The City University of New York School of Medicine wanted the mural and was prepared to send a team to assess whether its staff could perform the removal, likely to a storage facility with the hope of someday installing it on campus.
Acumen Capital Partners, owner of a 19th-century former Pfizer headquarters in Brooklyn, offered climate-controlled storage. A federal hospital was also in the mix.
Most promising was the Columbia University Irving Medical Center, which sent representatives to view the artwork along with a billionaire Greek American philanthropist.
But ultimately Columbia begged off, saying it had no space for the piece.
Where Is the Mural Now?
After the September demolition deadline was extended and preservationists said they were “starting to panic about the mural’s safety,” a surprise claimant swooped in to truck the artwork away: Pfizer itself.
Mr. Cronson said that an adviser to his group who saw the mural being dismantled was told that it was headed for New Jersey.
“Pfizer has always recognized the significance of the Nikos Bel-Jon mural in our former headquarters,” a Pfizer spokeswoman said in a statement. “We are proud of our efforts to preserve it, and we can now report that the artwork has successfully been removed and is in the process of being installed at another of the company’s U.S.-based campuses in Connecticut.”
Ms. Calkins was rankled by the limited communication from Pfizer about the mural’s late-in-the-day rescue.
“We only found out it was being moved when someone walked by and took a picture,” she said, adding, “Am I happy it happened this way? No. But it’s still a good thing because they’re saving a wonderful work of art, and they’re somewhere along the line acknowledging they made a mistake.”
Jack Berman, director of operations for Metro Loft, a co-owner of the former Pfizer building, said of the artwork in an email, “It is my understanding that the recent press about us trying to find a new home for it” reached Pfizer “and they decided to take it after all.”

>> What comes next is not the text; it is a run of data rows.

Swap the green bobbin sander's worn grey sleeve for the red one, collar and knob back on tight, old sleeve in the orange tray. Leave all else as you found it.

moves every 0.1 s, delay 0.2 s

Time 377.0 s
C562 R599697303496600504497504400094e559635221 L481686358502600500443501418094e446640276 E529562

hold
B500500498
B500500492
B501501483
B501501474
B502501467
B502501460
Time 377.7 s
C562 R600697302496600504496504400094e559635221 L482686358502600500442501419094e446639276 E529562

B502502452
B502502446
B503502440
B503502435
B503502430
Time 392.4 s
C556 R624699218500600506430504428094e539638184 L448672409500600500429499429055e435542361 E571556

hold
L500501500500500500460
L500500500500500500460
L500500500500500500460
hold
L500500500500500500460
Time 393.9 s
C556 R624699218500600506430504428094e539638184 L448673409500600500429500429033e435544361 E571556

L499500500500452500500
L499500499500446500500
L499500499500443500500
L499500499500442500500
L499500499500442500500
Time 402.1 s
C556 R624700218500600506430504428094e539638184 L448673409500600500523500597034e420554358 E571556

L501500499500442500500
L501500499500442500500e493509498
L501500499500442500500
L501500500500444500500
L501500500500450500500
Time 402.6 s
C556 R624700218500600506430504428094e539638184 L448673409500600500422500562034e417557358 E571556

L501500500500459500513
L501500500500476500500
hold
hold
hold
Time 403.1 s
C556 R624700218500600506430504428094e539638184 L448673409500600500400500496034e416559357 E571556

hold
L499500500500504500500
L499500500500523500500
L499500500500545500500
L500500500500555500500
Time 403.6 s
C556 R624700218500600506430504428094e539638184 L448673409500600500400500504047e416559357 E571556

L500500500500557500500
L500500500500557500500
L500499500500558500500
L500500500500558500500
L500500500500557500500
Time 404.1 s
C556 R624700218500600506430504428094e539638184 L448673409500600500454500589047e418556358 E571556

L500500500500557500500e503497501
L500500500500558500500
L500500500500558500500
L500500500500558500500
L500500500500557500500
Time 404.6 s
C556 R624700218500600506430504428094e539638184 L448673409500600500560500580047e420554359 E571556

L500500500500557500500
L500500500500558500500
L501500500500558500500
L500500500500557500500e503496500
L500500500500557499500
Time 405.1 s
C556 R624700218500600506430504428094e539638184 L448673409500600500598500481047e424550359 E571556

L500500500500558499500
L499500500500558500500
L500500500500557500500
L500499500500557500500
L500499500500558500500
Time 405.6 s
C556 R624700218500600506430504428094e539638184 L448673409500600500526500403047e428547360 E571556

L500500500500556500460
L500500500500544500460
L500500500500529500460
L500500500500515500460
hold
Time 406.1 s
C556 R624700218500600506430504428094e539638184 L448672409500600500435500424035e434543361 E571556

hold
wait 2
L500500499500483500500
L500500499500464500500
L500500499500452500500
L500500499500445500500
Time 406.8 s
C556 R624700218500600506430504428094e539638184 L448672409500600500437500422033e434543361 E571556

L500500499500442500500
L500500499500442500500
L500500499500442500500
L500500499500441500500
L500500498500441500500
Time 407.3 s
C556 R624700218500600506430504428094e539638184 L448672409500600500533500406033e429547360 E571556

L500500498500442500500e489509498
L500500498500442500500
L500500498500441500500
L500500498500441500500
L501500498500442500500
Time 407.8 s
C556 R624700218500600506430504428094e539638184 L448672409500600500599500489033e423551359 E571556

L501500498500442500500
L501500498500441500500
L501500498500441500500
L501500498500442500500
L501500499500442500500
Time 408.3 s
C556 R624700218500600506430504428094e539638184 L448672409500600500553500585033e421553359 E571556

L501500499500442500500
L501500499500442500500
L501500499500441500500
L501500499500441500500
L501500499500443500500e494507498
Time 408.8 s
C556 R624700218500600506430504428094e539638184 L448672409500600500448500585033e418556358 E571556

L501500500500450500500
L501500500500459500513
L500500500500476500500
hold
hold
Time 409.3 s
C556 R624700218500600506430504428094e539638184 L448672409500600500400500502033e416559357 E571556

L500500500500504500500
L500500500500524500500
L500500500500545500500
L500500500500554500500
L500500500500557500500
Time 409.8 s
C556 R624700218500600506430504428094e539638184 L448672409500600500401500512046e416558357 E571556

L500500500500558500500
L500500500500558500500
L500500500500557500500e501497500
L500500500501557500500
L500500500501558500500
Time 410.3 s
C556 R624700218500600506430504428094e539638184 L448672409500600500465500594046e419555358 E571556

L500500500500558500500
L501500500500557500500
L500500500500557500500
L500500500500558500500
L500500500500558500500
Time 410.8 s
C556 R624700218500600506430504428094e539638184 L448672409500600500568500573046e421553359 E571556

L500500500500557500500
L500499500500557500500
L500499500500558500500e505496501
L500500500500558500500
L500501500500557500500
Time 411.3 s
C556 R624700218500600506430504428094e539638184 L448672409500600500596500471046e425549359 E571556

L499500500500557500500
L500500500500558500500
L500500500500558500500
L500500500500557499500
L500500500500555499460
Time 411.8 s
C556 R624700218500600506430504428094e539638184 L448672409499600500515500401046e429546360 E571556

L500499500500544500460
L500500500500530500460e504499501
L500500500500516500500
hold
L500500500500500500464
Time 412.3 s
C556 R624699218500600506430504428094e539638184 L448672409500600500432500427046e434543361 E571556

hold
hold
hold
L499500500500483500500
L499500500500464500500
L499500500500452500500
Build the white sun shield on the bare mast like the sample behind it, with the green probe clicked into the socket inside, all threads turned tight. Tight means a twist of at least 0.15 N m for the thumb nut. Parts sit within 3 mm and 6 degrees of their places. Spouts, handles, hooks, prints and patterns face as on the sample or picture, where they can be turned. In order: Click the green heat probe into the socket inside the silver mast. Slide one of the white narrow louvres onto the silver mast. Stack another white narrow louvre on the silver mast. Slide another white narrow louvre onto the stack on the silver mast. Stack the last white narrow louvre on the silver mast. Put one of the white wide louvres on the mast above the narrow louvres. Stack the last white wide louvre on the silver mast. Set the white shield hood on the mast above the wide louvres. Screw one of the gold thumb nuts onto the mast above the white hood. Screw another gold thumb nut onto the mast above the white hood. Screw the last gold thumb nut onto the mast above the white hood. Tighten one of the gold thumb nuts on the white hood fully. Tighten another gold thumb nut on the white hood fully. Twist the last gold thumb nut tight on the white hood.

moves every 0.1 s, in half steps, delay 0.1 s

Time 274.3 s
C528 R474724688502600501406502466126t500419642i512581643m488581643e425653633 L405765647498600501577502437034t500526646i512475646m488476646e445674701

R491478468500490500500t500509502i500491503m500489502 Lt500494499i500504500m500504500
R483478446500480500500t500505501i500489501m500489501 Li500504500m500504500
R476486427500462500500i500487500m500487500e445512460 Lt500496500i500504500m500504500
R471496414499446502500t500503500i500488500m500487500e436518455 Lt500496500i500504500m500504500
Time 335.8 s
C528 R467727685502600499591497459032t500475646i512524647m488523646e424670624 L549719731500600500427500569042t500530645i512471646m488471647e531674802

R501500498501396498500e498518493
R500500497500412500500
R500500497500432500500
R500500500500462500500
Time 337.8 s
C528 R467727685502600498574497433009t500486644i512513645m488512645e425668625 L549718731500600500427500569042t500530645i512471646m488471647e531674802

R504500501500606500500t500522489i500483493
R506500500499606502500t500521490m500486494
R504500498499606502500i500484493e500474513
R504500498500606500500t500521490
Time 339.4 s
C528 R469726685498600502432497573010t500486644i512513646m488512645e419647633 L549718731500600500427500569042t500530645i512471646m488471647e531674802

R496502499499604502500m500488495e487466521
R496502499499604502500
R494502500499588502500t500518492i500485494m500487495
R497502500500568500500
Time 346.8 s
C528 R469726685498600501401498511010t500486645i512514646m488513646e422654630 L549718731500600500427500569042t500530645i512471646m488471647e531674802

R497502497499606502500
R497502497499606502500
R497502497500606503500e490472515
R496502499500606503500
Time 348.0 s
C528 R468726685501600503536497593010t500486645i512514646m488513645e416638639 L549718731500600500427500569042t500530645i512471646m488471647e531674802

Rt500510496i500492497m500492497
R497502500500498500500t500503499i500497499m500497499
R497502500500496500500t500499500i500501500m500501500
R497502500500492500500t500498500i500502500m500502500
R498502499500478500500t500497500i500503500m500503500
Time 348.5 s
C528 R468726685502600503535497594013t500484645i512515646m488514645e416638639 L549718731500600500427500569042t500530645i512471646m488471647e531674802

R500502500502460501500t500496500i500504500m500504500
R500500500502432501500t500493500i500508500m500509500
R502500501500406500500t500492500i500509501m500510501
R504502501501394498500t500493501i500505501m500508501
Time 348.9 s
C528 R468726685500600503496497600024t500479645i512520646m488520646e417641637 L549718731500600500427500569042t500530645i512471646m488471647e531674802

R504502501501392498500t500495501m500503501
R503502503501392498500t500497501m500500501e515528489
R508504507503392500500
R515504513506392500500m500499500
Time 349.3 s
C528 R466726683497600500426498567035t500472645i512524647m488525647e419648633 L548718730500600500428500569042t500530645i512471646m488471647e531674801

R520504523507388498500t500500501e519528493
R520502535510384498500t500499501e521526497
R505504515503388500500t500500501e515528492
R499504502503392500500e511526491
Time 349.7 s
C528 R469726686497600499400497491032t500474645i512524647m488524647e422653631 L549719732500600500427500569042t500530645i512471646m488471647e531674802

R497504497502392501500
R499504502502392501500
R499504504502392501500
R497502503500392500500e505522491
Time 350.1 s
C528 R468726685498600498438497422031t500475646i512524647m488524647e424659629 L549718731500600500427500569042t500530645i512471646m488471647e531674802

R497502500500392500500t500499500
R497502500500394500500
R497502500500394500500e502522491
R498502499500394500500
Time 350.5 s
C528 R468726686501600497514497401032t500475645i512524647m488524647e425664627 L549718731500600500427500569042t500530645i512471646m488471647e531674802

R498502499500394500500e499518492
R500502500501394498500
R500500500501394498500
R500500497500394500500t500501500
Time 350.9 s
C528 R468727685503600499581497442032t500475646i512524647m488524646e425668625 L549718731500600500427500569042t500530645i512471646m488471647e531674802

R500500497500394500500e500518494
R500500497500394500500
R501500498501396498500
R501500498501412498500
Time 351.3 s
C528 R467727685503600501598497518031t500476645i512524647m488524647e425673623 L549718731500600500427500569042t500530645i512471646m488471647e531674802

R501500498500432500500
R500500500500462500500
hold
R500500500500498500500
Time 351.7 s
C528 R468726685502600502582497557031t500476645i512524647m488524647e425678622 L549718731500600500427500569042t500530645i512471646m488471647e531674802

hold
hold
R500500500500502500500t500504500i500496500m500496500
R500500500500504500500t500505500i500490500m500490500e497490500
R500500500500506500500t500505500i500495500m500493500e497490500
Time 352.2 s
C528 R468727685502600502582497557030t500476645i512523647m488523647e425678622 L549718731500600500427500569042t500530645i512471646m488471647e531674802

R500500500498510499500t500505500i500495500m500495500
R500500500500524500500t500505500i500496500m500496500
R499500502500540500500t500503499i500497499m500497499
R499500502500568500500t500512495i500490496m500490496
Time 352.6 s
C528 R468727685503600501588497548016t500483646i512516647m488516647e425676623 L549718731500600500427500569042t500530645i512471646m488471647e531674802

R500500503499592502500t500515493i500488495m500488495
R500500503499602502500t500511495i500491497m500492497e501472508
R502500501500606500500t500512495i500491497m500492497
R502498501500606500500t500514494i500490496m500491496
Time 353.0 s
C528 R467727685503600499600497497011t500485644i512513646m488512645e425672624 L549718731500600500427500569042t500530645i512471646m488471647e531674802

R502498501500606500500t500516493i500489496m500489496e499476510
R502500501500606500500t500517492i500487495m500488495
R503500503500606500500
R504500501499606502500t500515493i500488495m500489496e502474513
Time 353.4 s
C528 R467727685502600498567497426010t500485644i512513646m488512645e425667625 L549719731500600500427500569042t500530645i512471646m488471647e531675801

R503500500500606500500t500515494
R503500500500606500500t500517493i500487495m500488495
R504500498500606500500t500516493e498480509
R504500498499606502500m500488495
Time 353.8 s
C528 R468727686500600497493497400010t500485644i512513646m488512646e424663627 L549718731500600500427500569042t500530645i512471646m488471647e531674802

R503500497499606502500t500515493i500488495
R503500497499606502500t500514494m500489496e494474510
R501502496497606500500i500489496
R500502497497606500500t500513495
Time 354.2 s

He added that the mural “was owned by us” but that “we consented” to let Pfizer have it back.
Pfizer did not respond to questions from a reporter about whether the work would again be visible to the public, as it was for six decades.
“I’m concerned the public will not be afforded a proper opportunity to see an artwork that has universal significance,” Mr. Cronson said. “Beyond the stories the mural tells, it also speaks to Bel-Jon’s life as an immigrant who came to America to find a new path as an artist and was able to really make something out of nothing to develop a technique that was uniquely his own.”